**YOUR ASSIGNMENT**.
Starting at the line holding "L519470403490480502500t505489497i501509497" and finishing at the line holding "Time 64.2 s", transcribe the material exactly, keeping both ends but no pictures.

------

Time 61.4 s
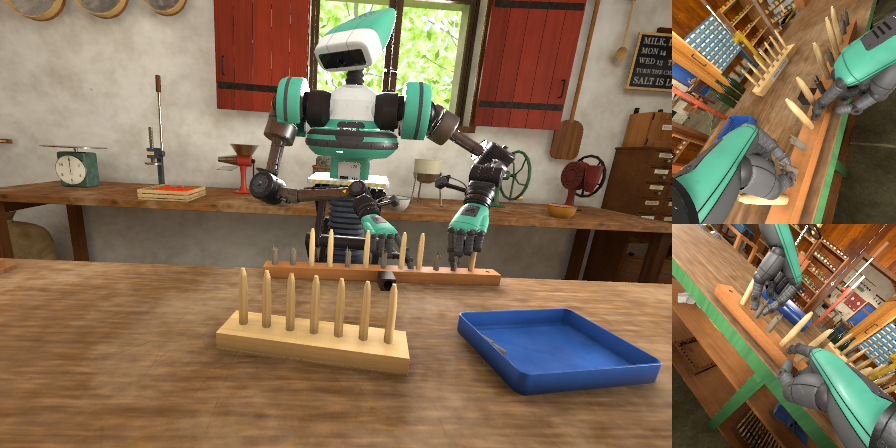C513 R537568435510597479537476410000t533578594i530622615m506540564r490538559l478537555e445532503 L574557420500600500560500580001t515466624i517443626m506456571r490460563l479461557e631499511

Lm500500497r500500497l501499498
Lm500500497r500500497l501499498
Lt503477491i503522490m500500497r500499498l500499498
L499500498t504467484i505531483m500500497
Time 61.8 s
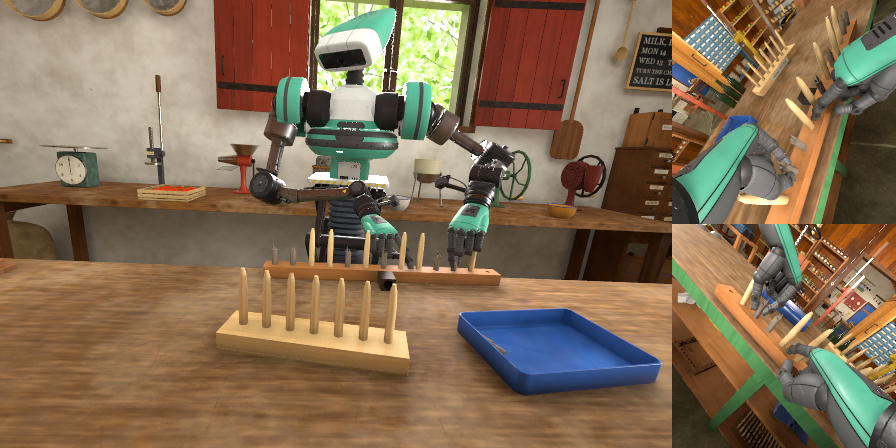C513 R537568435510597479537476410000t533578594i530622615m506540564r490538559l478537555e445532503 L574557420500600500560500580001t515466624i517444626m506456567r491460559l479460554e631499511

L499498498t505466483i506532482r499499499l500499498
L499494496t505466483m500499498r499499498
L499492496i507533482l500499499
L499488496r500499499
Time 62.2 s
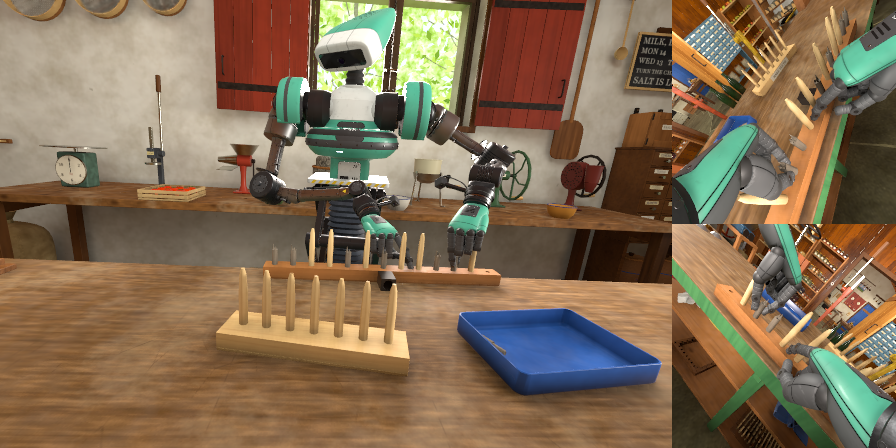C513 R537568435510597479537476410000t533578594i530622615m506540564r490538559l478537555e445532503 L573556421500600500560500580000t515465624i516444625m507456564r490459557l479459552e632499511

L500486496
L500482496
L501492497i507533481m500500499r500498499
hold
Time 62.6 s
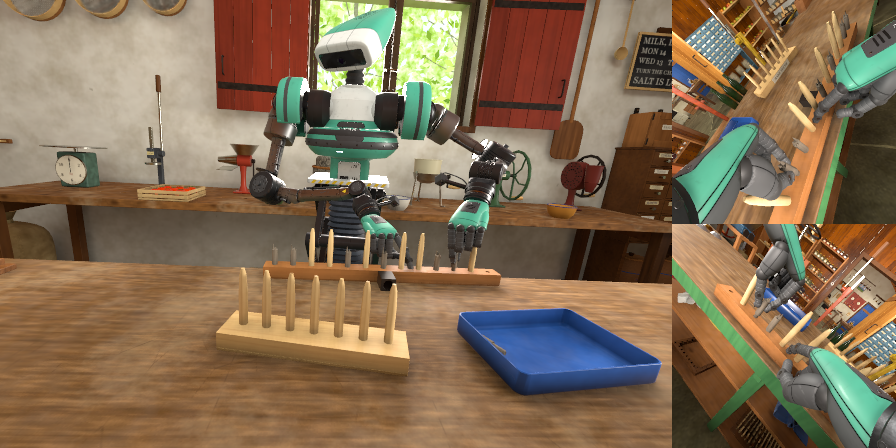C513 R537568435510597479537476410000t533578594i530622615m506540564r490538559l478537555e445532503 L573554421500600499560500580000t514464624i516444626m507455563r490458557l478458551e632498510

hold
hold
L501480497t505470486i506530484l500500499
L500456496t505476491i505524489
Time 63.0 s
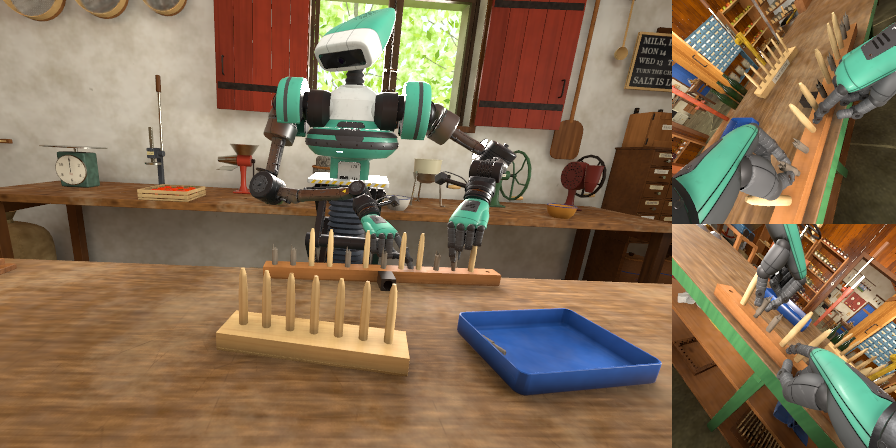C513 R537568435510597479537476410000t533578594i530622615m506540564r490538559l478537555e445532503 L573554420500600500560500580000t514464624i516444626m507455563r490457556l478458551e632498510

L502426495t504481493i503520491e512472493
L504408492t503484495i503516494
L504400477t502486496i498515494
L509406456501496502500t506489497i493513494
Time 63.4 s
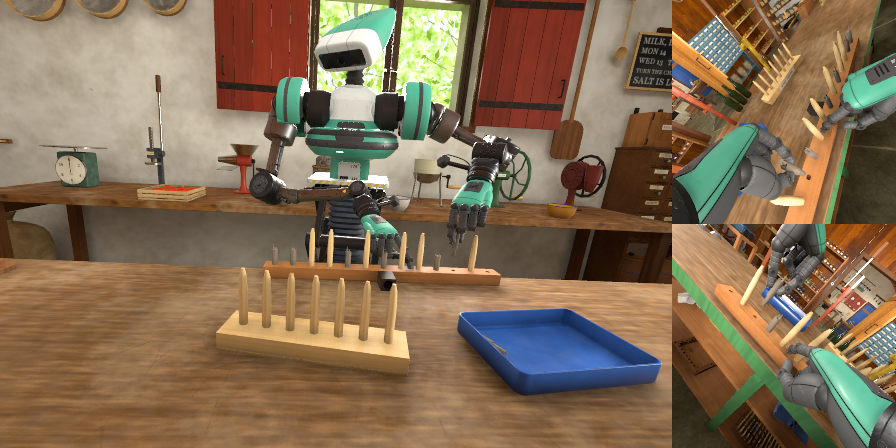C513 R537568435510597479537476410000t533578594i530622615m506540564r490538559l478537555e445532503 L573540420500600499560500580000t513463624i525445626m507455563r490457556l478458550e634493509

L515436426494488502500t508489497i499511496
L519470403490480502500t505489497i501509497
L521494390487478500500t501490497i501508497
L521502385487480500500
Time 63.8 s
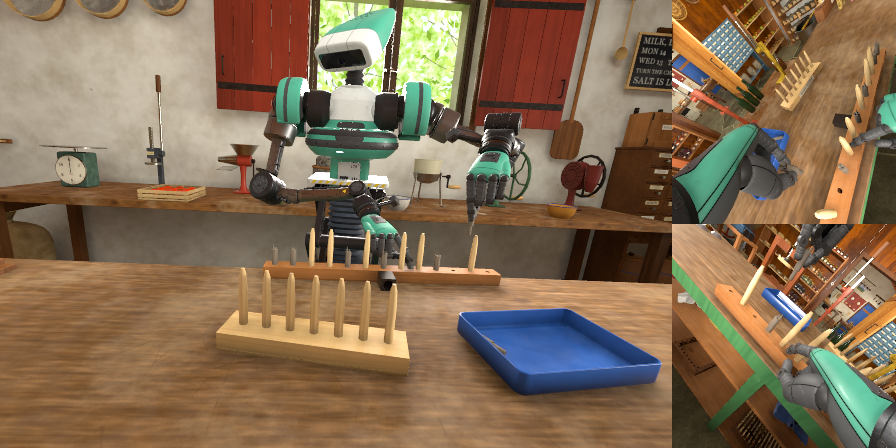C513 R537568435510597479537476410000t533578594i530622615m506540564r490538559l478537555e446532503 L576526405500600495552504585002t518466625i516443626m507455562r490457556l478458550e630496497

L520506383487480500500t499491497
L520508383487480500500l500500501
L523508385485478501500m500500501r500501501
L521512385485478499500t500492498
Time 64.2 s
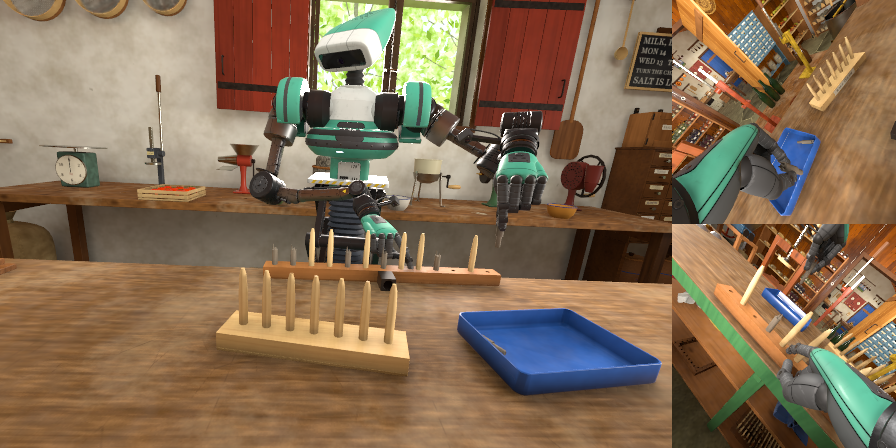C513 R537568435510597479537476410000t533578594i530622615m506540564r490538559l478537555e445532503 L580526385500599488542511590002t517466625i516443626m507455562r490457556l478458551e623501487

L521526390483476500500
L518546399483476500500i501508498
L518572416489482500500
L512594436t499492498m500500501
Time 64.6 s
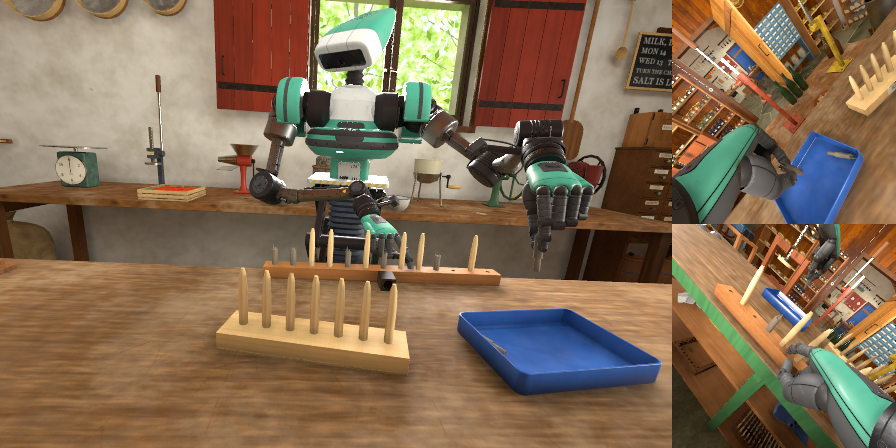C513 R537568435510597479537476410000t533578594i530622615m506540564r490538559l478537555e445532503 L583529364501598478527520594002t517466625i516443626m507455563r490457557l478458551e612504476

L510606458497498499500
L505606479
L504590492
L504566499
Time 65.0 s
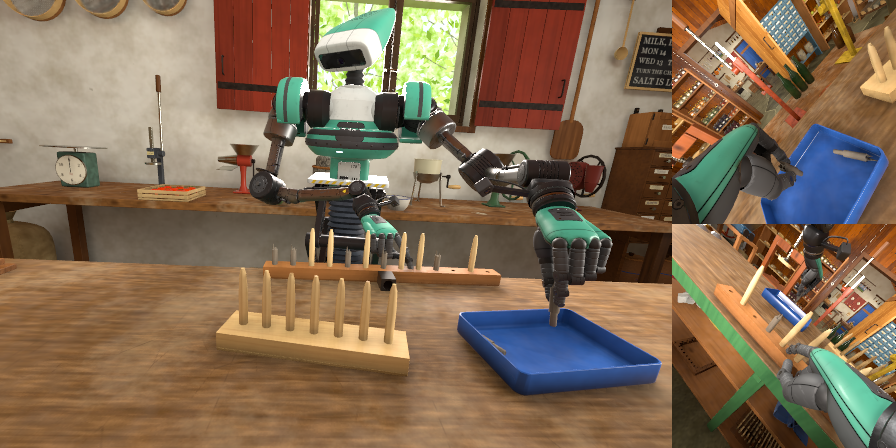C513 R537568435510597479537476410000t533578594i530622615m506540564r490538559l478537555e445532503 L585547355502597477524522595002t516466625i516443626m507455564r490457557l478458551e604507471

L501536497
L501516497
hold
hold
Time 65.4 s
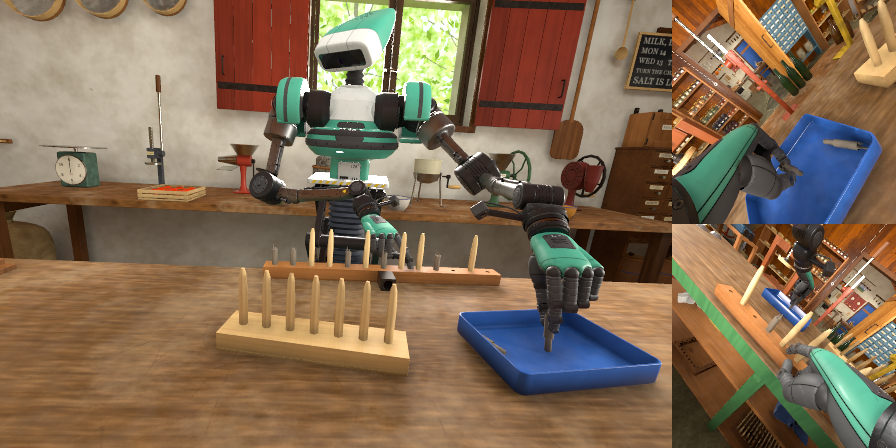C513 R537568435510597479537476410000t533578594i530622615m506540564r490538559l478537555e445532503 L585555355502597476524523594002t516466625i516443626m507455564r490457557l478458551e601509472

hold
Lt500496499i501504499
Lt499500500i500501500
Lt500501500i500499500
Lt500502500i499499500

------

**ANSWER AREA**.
L519470403490480502500t505489497i501509497
L521494390487478500500t501490497i501508497
L521502385487480500500
Time 63.8 s
C513 R537568435510597479537476410000t533578594i530622615m506540564r490538559l478537555e446532503 L576526405500600495552504585002t518466625i516443626m507455562r490457556l478458550e630496497

L520506383487480500500t499491497
L520508383487480500500l500500501
L523508385485478501500m500500501r500501501
L521512385485478499500t500492498
Time 64.2 s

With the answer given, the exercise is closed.